Уже не стесняясь никого, Квятковский рывком распахнул двери стеклянного шкафика, достал колбу и чистый лабораторный стакан. Вытащил пробку из притертого стекла. Острый запах спирта шибанул в ноздри.
-- Будете? – не оборачиваясь, спросил Анджея.
-- Не буду. И вам не советую.
-- А как жить, вы мне посоветуете? Или это теперь не в компетенции Гивойтоса?
Руки его тряслись.
-- Пан Квятковский, -- негромко сказал с кушетки Март. – Мне нужна ваша консультация.

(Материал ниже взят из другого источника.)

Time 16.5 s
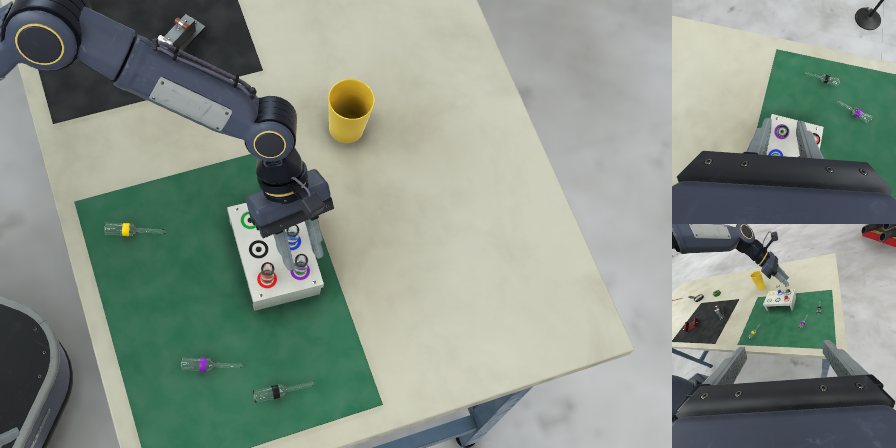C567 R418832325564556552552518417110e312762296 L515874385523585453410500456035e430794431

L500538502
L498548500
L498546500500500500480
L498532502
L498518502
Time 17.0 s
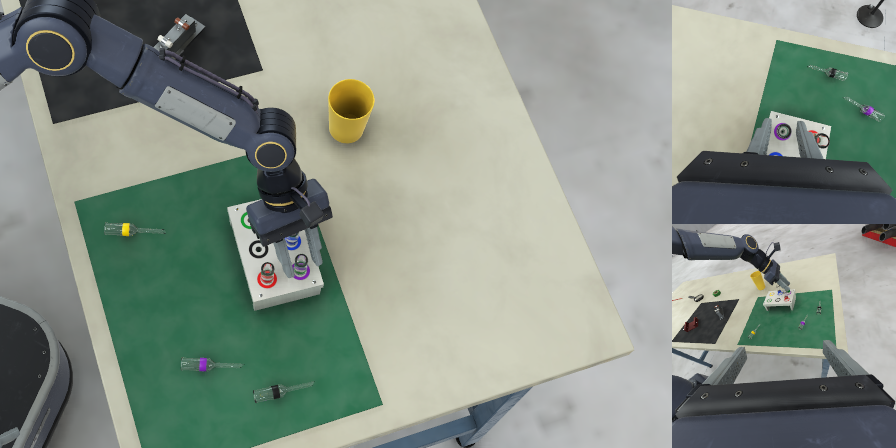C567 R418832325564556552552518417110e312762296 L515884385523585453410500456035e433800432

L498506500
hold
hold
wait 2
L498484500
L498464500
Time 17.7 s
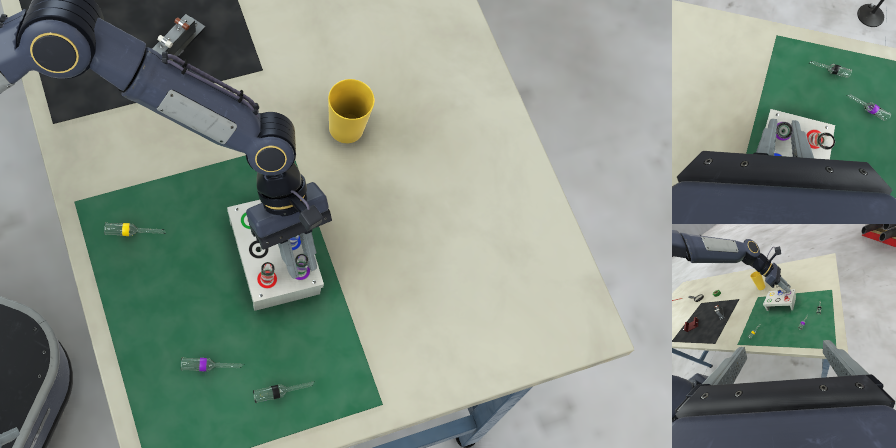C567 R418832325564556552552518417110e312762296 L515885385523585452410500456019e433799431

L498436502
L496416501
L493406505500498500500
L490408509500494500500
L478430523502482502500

-- Ну, что я могу сказать, Март Янович… вы можете одеваться пока. С точки зрения медицины вы давно мертвы, и даже сам по себе вопрос о том, как вас лечить, выглядит… слегка по-идиотски. Сердцебиение отсутствует, давление тоже, безусловные нервные рефлексы не просматриваются даже на самый непридирчивый взгляд. С другой стороны, активность мозга…
-- А можно короче? И не этим вашим птичьим языком.
-- Я бы посоветовал вам прийти к исповеди, пан Рушиц. Причем немедленно. Что-то еще?
Пан Казимеж молчал. Мял на груди слабые пальцы. Отводил глаза.
Как-то так получилось, что после того, как Анджей забрал его в Ургале из Ликсненской больнички, принимать роды у Юлии, Квятковский так и остался при Райгарде. Тогда Кравиц честно предупредил его, что служба эта будет далека от того, что в обычном разумении предполагает работа врача. Квятковский согласился после долгих раздумий, и лучше бы Анджей в конце концов ему отказал.
Остался бы в Ликсне, сохранив за собой пост местного венатора Святого Сыска и должность акушера в Ликсненской амбулатории. Местные кобеты были бы просто счастливы – как и местные ведьмы с навами. Потому что венатор из Казика был никакой, и боялся он всякой нечисти до дрожи душевной. Не было в нем того, что отличает людей этой профессии… если то, чем занимаются чины Инквизиции Лишкявы и Шеневальда, можно профессией назвать.
Безрассудства? Слепой веры в Господа, который удержит тебя даже на самом краю бездны, не позволит и волосу упасть с твоей головы? Отчаяния и решимости, которые только единственные и позволяют совершать невозможное, пересекая черту между жизнью и смертью, но все же, все же – оставаясь среди живых.
Анджей не знал.
Он только видел – Казику плохо здесь. И не потому, что теперь его работа сопряжена не столько с тем, чтобы сохранять здоровье живым, сколько врачевать мертвых. Даже узникам в тюрьме полагается врач. Даже те, кто осужден на смертную казнь, могут потребовать визита медикуса. И дело вовсе не в том, чтобы как можно лучше уберечь этих людей для того момента, когда наказание, которого они заслужили, будет над ними исполнено.
Потому что есть такое понятие, как милосердие.
Даже если оно оказалось совершенно позабыто в этих стенах.
-- Если пан Квятковский пожелает, я приму его отставку, -- сказал Анджей, поднимаясь с кушетки.